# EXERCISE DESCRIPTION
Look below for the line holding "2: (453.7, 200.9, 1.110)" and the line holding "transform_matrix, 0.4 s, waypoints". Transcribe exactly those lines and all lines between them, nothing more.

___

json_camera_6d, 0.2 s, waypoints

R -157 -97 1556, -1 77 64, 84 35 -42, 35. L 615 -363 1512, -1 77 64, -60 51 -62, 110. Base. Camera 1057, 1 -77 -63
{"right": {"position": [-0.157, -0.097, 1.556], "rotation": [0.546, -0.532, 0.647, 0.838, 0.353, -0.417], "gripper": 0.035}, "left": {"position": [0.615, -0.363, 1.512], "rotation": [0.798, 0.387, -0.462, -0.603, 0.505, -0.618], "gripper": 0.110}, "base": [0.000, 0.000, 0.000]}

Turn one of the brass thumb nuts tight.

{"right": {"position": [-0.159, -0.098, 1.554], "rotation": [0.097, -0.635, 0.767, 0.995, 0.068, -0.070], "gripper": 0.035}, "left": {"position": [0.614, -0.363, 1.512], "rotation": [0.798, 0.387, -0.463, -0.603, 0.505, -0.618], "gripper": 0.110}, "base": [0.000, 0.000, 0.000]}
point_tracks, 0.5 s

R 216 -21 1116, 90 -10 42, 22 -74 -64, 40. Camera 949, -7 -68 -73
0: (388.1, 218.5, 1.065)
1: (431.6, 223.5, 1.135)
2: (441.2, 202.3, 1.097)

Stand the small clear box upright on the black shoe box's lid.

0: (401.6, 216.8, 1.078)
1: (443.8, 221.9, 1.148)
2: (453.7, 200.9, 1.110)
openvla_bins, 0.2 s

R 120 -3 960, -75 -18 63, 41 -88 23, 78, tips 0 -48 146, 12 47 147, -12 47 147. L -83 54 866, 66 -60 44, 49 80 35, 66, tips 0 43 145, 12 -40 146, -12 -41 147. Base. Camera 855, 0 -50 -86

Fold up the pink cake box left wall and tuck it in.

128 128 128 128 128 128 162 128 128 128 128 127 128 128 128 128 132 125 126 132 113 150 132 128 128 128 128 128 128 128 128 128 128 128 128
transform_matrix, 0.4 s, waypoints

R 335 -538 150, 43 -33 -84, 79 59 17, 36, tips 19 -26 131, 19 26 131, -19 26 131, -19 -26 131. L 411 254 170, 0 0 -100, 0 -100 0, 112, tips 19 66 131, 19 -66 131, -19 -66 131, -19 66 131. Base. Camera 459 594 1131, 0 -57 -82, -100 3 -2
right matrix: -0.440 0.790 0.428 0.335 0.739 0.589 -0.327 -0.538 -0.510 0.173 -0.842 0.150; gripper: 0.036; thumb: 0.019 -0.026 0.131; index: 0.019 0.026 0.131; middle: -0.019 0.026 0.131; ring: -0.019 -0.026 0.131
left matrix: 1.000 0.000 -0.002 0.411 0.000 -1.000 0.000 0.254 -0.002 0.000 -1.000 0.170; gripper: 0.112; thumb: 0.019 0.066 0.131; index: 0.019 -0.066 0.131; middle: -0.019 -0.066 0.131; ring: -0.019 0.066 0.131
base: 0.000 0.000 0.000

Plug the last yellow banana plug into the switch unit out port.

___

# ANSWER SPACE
2: (453.7, 200.9, 1.110)
openvla_bins, 0.2 s

R 120 -3 960, -75 -18 63, 41 -88 23, 78, tips 0 -48 146, 12 47 147, -12 47 147. L -83 54 866, 66 -60 44, 49 80 35, 66, tips 0 43 145, 12 -40 146, -12 -41 147. Base. Camera 855, 0 -50 -86

Fold up the pink cake box left wall and tuck it in.

128 128 128 128 128 128 162 128 128 128 128 127 128 128 128 128 132 125 126 132 113 150 132 128 128 128 128 128 128 128 128 128 128 128 128
transform_matrix, 0.4 s, waypoints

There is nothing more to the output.